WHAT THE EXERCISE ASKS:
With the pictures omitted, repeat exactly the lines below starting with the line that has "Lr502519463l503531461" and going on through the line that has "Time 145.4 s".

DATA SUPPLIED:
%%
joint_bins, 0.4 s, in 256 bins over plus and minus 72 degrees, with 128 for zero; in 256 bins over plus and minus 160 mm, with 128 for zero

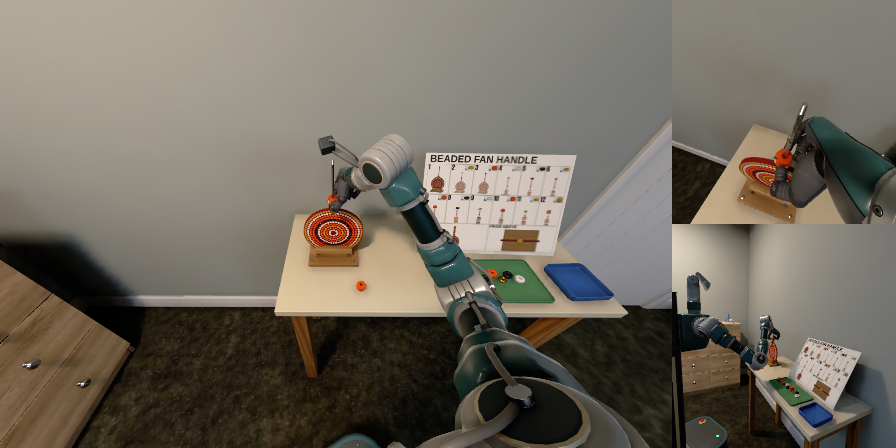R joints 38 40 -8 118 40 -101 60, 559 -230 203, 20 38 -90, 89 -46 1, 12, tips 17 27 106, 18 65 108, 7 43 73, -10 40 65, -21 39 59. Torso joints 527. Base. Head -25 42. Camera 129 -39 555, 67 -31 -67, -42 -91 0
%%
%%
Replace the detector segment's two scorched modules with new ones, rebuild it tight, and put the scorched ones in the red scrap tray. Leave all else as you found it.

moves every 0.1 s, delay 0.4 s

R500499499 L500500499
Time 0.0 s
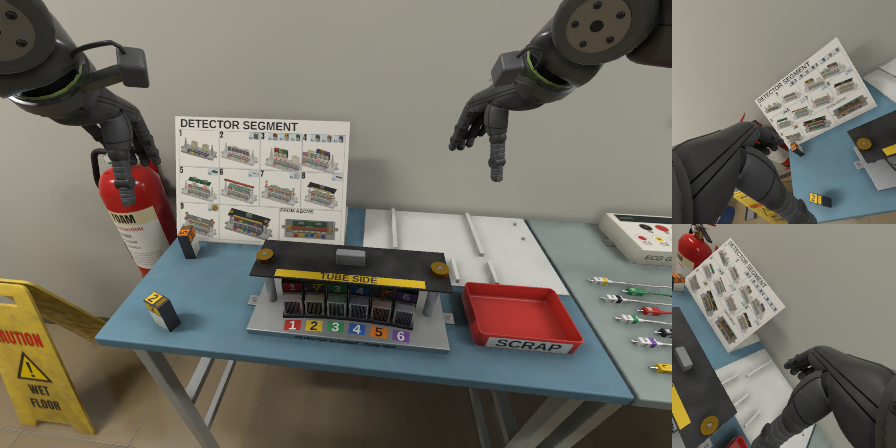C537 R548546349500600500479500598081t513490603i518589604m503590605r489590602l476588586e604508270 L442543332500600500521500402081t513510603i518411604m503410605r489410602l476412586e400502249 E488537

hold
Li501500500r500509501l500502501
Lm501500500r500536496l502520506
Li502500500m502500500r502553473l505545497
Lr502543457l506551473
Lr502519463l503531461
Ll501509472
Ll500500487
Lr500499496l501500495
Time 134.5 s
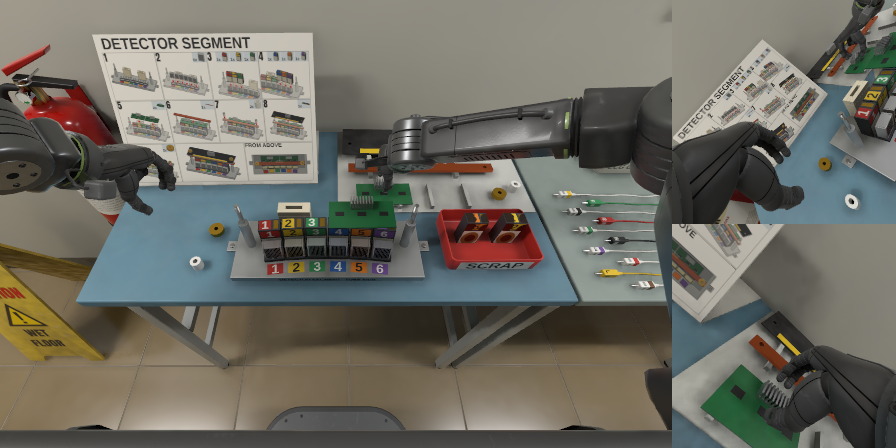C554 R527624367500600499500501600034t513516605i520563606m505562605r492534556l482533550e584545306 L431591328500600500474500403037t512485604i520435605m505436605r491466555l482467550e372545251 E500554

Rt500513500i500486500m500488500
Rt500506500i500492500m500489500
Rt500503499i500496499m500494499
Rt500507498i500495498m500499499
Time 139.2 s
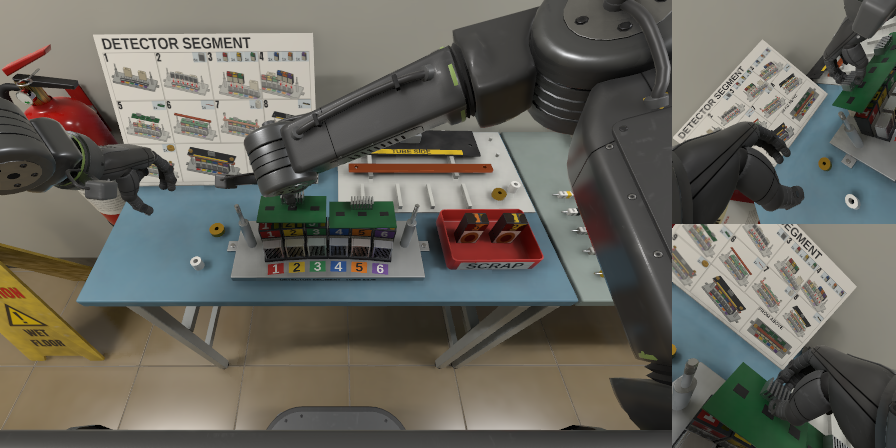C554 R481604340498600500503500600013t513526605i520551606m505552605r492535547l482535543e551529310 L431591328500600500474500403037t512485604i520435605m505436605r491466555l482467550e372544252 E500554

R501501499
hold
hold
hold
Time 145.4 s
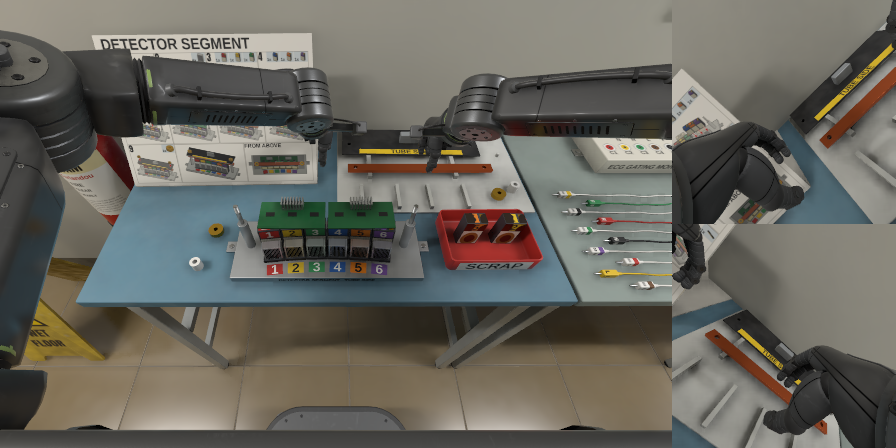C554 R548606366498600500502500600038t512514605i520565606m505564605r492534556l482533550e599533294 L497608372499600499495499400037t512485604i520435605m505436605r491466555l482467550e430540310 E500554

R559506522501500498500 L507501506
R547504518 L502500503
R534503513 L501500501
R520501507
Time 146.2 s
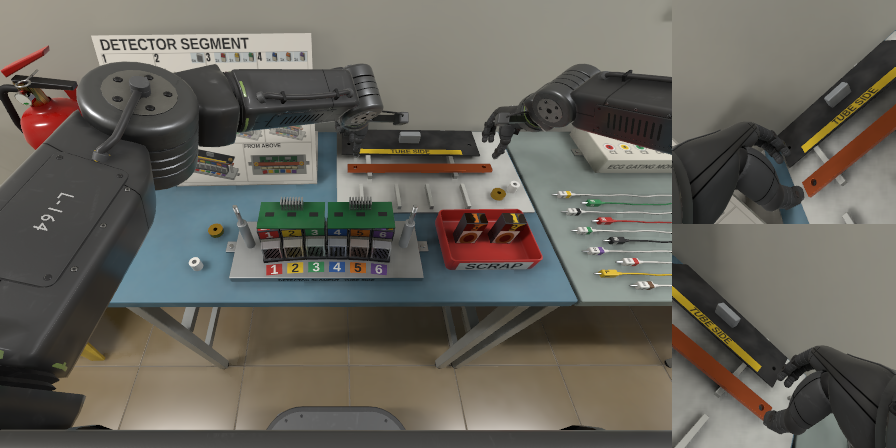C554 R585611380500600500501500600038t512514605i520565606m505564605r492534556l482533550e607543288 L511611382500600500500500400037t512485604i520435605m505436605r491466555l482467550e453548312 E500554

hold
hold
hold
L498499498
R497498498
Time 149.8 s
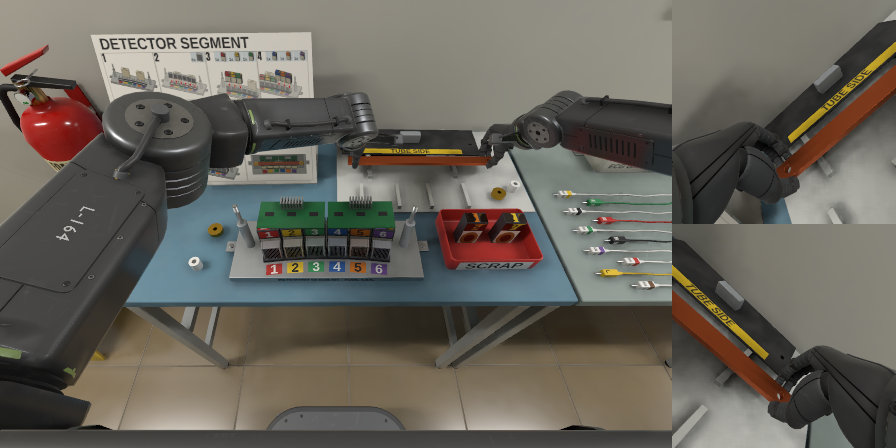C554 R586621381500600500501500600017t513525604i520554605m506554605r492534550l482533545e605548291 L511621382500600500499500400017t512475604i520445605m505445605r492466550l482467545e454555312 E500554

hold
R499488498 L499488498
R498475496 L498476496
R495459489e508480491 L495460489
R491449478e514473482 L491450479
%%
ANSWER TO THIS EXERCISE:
Lr502519463l503531461
Ll501509472
Ll500500487
Lr500499496l501500495
Time 134.5 s
C554 R527624367500600499500501600034t513516605i520563606m505562605r492534556l482533550e584545306 L431591328500600500474500403037t512485604i520435605m505436605r491466555l482467550e372545251 E500554

Rt500513500i500486500m500488500
Rt500506500i500492500m500489500
Rt500503499i500496499m500494499
Rt500507498i500495498m500499499
Time 139.2 s
C554 R481604340498600500503500600013t513526605i520551606m505552605r492535547l482535543e551529310 L431591328500600500474500403037t512485604i520435605m505436605r491466555l482467550e372544252 E500554

R501501499
hold
hold
hold
Time 145.4 s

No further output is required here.